Trying to use BBMap clumpify to remove duplicates in WGS Illumina PE reads. But its throwing an error:
Exception in thread "Thread-6" Exception in thread "Thread-5" Exception in thread "Thread-5" Exception in thread
"Thread-6" java.lang.AssertionError: SRR9845570.201 D00656:415:HYN72BCX2:1:1108:1112:3886 length=151
at hiseq.FlowcellCoordinate.setFrom(FlowcellCoordinate.java:53)
at clump.ReadKey.<init>(ReadKey.java:46)
at clump.ReadKey.<init>(ReadKey.java:33)
at clump.ReadKey.makeKey(ReadKey.java:23)
at clump.KmerComparator.hash_inner(KmerComparator.java:79)
at clump.KmerComparator.hash(KmerComparator.java:70)
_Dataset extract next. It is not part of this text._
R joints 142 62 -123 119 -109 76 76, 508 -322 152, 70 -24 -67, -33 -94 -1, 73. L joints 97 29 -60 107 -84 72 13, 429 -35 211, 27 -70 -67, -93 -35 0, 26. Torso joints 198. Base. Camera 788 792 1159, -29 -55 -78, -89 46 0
at clump.KmerComparator.hash(KmerComparator.java:66)
at clump.KmerSort$FetchThread1.run(KmerSort.java:394)
java.lang.AssertionError: SRR9845570.1 D00656:415:HYN72BCX2:1:1108:1385:2052 length=151
at hiseq.FlowcellCoordinate.setFrom(FlowcellCoordinate.java:53)
at clump.ReadKey.<init>(ReadKey.java:46)
at clump.ReadKey.<init>(ReadKey.java:33)
at clump.ReadKey.makeKey(ReadKey.java:23)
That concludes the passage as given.